The PRSP process and enhanced HIPC initiative

The PRSP approach has become a key focus for Bank and Fund support for low-income countries putting poverty reduction at the center of countries' overall development strategies. The participatory nature of the PRSP process has strengthened ownership. PRSPs are beginning to be, and should be, at the center also of donor support. The PRSP approach is a key vehicle for putting the Monterrey partnership into practice at the country level. It requires and helps create comprehensive country led reform programs and it provides a focal point for making donor support more effective - allowing better cooperation between donors, providing stronger linkage between donor support and the policies that produce results. We have to strengthen this process as the approach is implemented in an increasing number of countries.

As of end March 2002, 26 countries are benefiting from HIPC relief of which 5 have already reached the completion point. We now have to help other countries, many of which are conflict-affected and/or have exceptionally large arrears, to reach their decision points soon. Countries that have reached their decision points need to remain on track with their economic reform and poverty reduction programs. And we need to ensure continued debt sustainability of those who are exiting from the program. In short, for the HIPC Initiative to succeed, the countries themselves will need sustained commitment to policy improvements while the broader international community will need to continue to provide adequate and appropriate concessional financing.

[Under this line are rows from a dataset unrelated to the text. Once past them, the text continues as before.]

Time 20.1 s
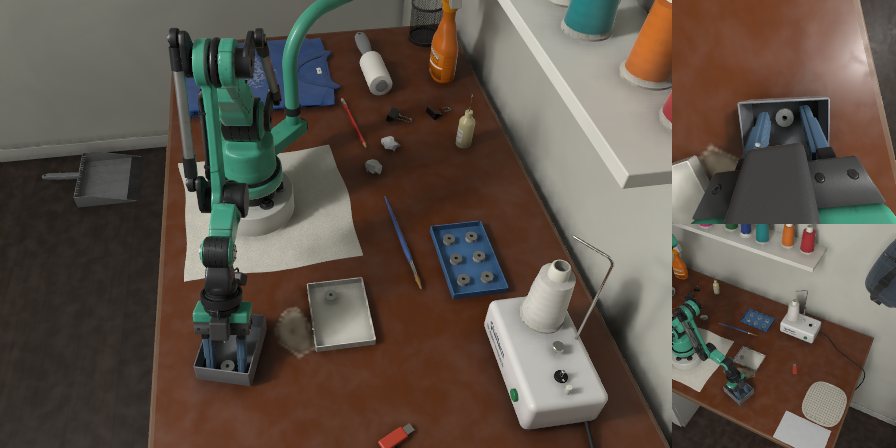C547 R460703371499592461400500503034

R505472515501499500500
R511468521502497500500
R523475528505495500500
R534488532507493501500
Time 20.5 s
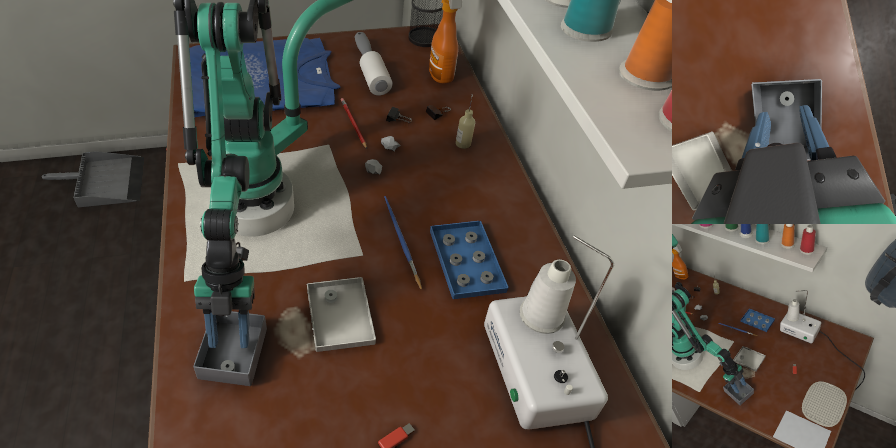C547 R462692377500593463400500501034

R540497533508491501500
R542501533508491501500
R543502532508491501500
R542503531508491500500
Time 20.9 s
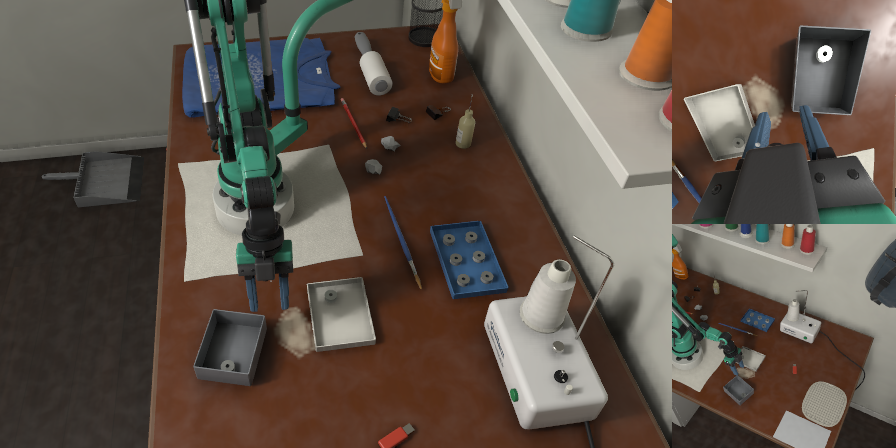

The implementation of the Monterrey Consensus

Monterrey has helped to put development at the center of the global agenda. The challenge now is to use the momentum of Monterrey, and to implement the agreed global development partnership, scaling-up efforts on the part of developing countries and the international community.

I see seven key areas for action.

  • First, use the PRSP process to scale up and make more effective external support to countries on governance and structural reforms.

  • Second, ensure that existing and new aid commitments are used more effectively, with better coordination and cooperation between donors and better focus on supporting policies that produce results.

  • Third, vigorously implement the enhanced HIPC initiative to get an early and enduring resolution of the long-standing debt problem of the poorest countries

  • Fourth, take the necessary steps to make sure that the Doha Round truly becomes a "Development Round" so that all developing countries, and especially the poorest, can tap the benefits of trade.

  • Fifth, put in place global partnership on capacity building in the priority areas of reform and institution building.

  • Sixth, scale up the delivery mechanisms and financing for global public goods, especially in the fight on pandemic diseases and the sustainability of the global commons.

  • Seventh, strengthen global mechanisms and governance to underpin this new global partnership.

We will be able to have a more comprehensive discussion of these issues and the follow up to Monterrey - implementation to the Global Development Compact - at the Development Committee when we discuss development effectiveness, partnership, and challenges for the future.

Conclusion

In all these areas and others I believe we are making significant progress in putting into practice the vision for close partnership between the Bank and Fund that Horst and I set out eighteen months ago in Prague.